第2話 飛んでた? 幼少転落時代

 シゲルくん、小学校低学年あたりの記憶から「落ちた~」を呼び戻してみました。


エピソード①

 先ずは自宅の庭先にビワの木があったころ、毎年袋がけの手伝いをして熟してから美味しく食べていたのです。昭和30年代後半、田舎の子供にとってのオヤツ、いやオヤツという感覚ではなく捕食でありました。ごま柿やビワ、みかんなどの果物は本当に貴重であり、裏山のヤマモモの実や野イチゴなんかも、季節のおりおりに仲間同士で助け合いながら採って食べていたのです。

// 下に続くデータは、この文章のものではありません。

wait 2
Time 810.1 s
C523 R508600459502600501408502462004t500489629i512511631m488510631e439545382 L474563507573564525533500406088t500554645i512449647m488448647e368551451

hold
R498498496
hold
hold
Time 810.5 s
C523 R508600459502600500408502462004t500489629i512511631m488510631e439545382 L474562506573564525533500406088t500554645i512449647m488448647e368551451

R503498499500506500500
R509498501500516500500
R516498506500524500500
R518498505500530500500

 そのビワの木の下で、大きな石に腰かけて遊んでいる時にバランスをくずして、2mほど下に落ちシゲルくんは瞬間に気を失ってしまったようですが、大きなケガもせずに友達に助けられ、目覚めたら布団に寝かされておりましたとさ。


エピソード②

 そのころ、白黒だけどテレビジョンなるものが、金持ちの家から普及し始めて、金曜の夜8時には上級生に連れられて、みんなで力道山やデストロイヤーのプロレスを見せてもらいに500mほど離れてる隣村まで行っていたのです。それから徐々に普通の家庭にも14型くらいの4本足のテレビが普及し、見ないときには何故なのか画面に専用のたれ幕を下ろしていたのを覚えています。

 その時代のヒーローは、月光仮面や隠密剣士、鞍馬天狗などのチャンバラごっこでした。買い物の際は、レジ袋などはもちろん無くて何にでも万能の風呂敷で用は足せていたのですが、子供らはそれを首に巻いてマントみたいにして遊んでいたのです。

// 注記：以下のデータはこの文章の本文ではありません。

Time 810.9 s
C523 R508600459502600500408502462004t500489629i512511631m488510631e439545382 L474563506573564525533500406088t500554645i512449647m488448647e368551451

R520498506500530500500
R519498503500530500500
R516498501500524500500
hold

 シゲルくん、近所の仲間と月光仮面の真似事遊びしていて、このときもやはりグラグラする石に乗ってしまい岩だらけの水路に転落して頭に出血するけが負ったのですが、大工現場から呼び戻された父親が運転するバイクにまたがり病院行きとなり、4針も縫合する羽目になったのでした。この傷は爺さんの今でも禿げとなって残り、つむじの横に鎮座しているとの事です。


エピソード③

 昔の遊びと言えば、ゲームやテーマパークなどは皆無で街中まちなかや公園にも出かけることは全くなく、裏山に隠れ家を造ったり川遊びであったのです。

 ごくまれではあったのですが甘いハチミツをとって舐める目的で、山の斜面などに巣づくりしていたスズメバチの巣を取りに行ったとき、3~4人がハチに刺され、ただ一人落ちる羽目になったことが有ったのですが、この時は幸いに落ちた場所が柔らかい畑だったのでケガはしなかったですね。


 たぶんに「アッ、落ちる~」と気づいた時点で気を失ってるので、小さい体が軟体動物みたいになって衝撃を和らげてたのだと感じます。